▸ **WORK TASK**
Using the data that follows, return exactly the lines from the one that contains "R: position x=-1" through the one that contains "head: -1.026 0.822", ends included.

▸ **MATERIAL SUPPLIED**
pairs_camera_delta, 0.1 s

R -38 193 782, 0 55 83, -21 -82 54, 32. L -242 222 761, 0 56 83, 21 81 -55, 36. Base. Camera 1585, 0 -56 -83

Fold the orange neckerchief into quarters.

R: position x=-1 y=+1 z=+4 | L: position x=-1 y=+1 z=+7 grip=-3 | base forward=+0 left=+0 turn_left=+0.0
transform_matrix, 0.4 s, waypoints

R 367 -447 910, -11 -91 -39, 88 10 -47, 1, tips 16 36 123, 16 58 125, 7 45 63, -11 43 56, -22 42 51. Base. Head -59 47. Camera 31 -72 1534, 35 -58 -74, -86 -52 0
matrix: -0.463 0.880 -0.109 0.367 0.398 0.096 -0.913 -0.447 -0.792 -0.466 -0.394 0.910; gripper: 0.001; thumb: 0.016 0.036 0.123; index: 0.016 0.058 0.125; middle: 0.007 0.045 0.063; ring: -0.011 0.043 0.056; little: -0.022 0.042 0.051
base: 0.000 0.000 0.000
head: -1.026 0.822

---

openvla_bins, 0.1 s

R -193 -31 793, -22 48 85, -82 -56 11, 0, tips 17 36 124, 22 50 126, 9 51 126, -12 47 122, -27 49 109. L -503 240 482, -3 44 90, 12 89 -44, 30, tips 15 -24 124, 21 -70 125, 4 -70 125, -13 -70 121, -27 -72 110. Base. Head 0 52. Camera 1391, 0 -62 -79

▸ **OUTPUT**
R: position x=-1 y=+1 z=+4 | L: position x=-1 y=+1 z=+7 grip=-3 | base forward=+0 left=+0 turn_left=+0.0
transform_matrix, 0.4 s, waypoints

R 367 -447 910, -11 -91 -39, 88 10 -47, 1, tips 16 36 123, 16 58 125, 7 45 63, -11 43 56, -22 42 51. Base. Head -59 47. Camera 31 -72 1534, 35 -58 -74, -86 -52 0
matrix: -0.463 0.880 -0.109 0.367 0.398 0.096 -0.913 -0.447 -0.792 -0.466 -0.394 0.910; gripper: 0.001; thumb: 0.016 0.036 0.123; index: 0.016 0.058 0.125; middle: 0.007 0.045 0.063; ring: -0.011 0.043 0.056; little: -0.022 0.042 0.051
base: 0.000 0.000 0.000
head: -1.026 0.822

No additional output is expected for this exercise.